Вы чувствуете не тоску по дому, нет, вам чудится, будто дома у вас никогда и не было, будто внезапно разорвались все и всяческие связи. Разумеется, постепенно свыкаешься со своей участью - по крайией мере, пытаешься свыкнуться, а получается ли - другой вопрос.
Мы вышли из корабля и ступили на поверхность Плутона. Первое, что удивило нас - близость горизонта; на Луне он гораздо дальше. Мы сразу ощутили, что находимся на маленькой планете. Горизонт бросился нам в глаза даже раньше тех сооружений, что представлялись на фотографиях со спутника черными точками, тех, которые мы и прилетели исследовать. Да, сооружения или конструкции; слово здания к ним явно не подходило. Здания подразумевают замкнутое пространство, а здесь этого не было. Сооружения напоминали недостроенные купола: переплетение балок и опор, соединенных скобами и распорками. Впечатление было такое, будто кто-то взялся возводить их и не довел дело до конца. Всего конструкций насчитывалось три, причем одна значительно превосходила размерами две другие. Возможно, я несколько упростил картину: помимо балок и прочего, сооружения изобиловали деталями, которые, на наш взгляд, не несли никакой сколько-нибудь полезной нагрузки.

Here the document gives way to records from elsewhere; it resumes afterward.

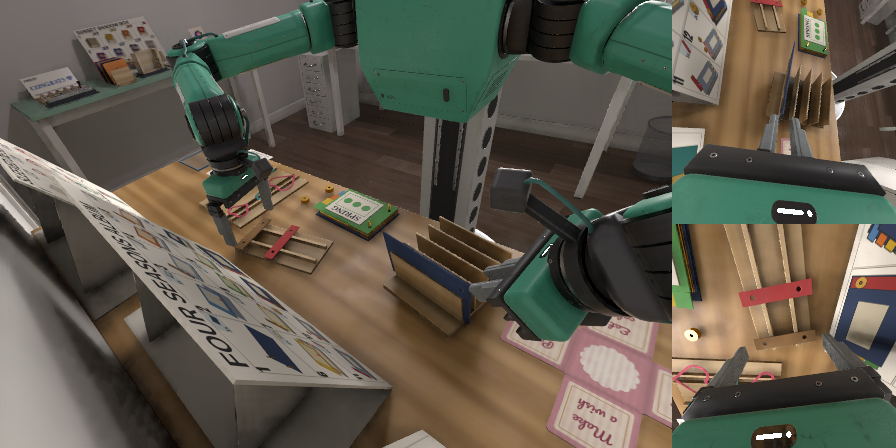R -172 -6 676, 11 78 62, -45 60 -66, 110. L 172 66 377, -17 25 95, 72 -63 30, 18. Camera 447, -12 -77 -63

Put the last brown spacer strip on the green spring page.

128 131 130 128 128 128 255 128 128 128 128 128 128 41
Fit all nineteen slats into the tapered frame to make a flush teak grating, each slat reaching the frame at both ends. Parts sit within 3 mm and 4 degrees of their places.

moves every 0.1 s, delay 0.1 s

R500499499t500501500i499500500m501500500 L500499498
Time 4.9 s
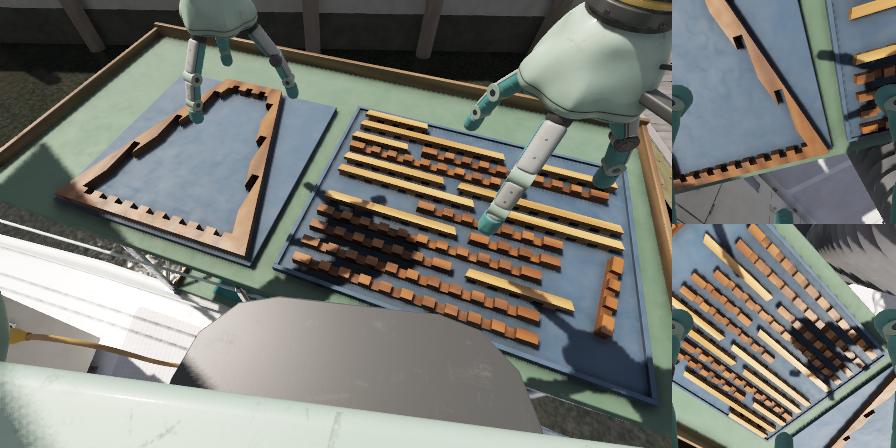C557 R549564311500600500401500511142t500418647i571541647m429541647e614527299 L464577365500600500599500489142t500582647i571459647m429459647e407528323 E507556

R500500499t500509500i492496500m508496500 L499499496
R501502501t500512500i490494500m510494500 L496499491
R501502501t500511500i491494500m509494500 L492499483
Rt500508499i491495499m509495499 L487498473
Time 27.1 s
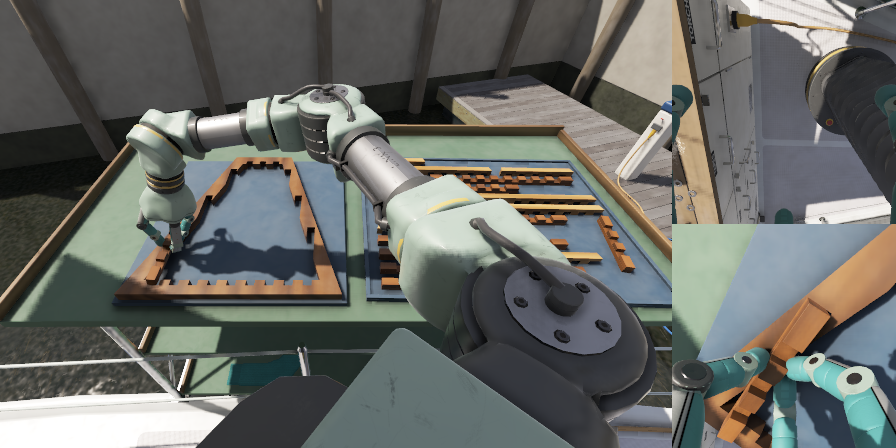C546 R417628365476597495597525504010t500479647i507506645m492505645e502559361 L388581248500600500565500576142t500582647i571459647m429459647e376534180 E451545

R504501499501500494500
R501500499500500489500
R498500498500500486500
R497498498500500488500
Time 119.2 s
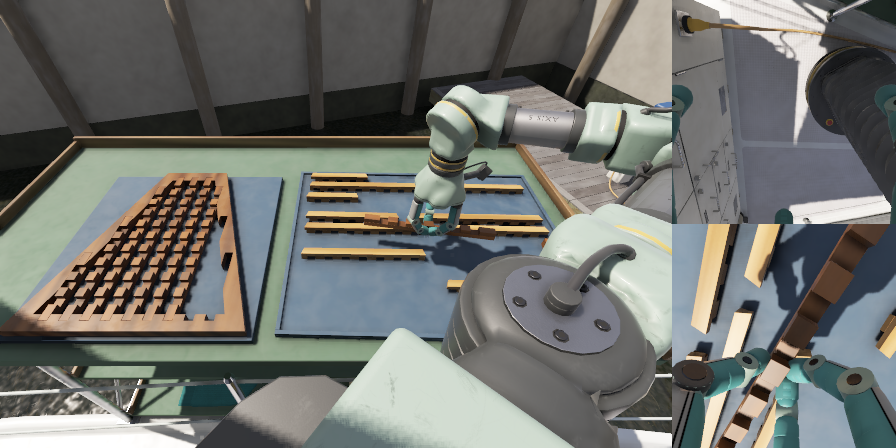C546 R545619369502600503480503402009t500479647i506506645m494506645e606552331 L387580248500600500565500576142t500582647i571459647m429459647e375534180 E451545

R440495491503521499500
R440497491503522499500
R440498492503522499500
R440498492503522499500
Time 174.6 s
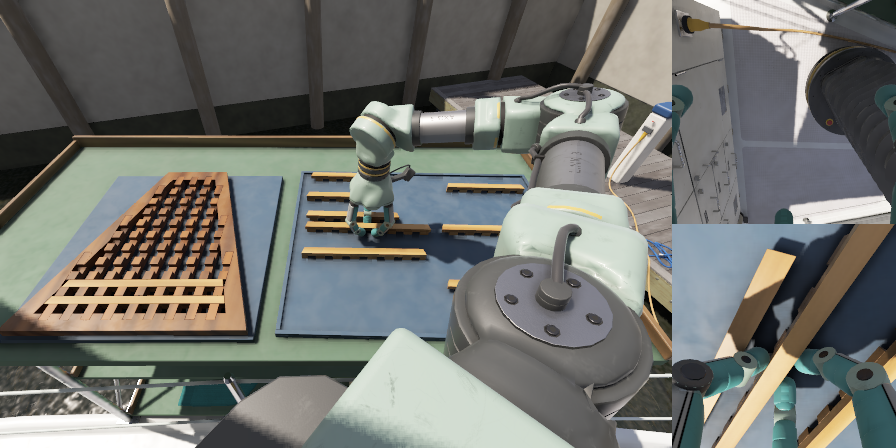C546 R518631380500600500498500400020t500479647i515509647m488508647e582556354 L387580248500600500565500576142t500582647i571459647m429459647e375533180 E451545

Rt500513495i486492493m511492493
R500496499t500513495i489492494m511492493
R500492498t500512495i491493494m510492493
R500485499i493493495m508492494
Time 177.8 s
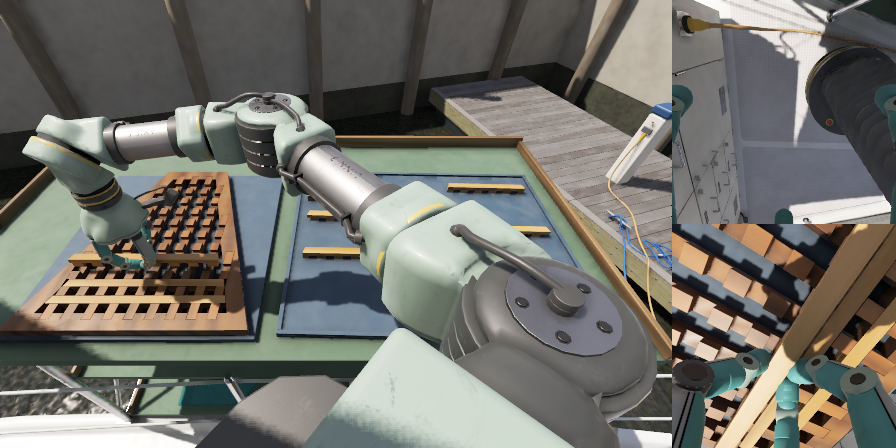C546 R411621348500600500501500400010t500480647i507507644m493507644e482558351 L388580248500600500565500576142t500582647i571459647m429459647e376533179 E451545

Мы постарались понять, что тут к чему. Для чего, к примеру, нужны канавки, испещряюще поверхность планеты внутри сооружений? Канавки имели закругленные края и лично мне показались следами наподобие тех, какие оставляет в мороженом лопаточка продавца. Правда, какова должна быть лопаточка, если след от нее - около шести футов в поперечнике и три фута глубиной?
Именно тогда Тайлер как будто начал что-то соображать. Тайлер инженер, а потому мог бы разобраться во всем - как, впрочем, и мы с Орсоном, - едва очутившись на планете, но первый час вне стен корабля был для нас сущей мукой. Конечно, мы учились обращаться со скафандрами и не раз тренировались в них, однако сила тяжести на Плутоне оказалась еще ниже той, к которой вас готовили, так что какое-то время нам пришлось потратить на привыкание к ней. Кстати говоря, мы выяснили, высадившись на Плутоне, что все теоретические выкладки земных ученых никуда не годятся.
- Эта поверхность, - проговорил Тайлер, обращаясь ко мне. - С ней что-то не то.
- Мы же знали, что она гладкая, - возразил Орсон. - Фотографии не обманули.
- Настолько гладкая? - спросил Тайлер. - Настолько ровная? - Он повернулся ко мне. - Что скажет геолог?
- По-моему, в естественных условиях такое невозможно, - ответил я. - Любое возмущение недр приводит к изменению поверхности. Эрозии тут взяться неоткуда... Что же могло выровнять ее? Метеоритные дожди? Но вряд ли они здесь падают, да и потом, метеориты, наоборот, взрыхляют поверхность, а не сглаживают ее.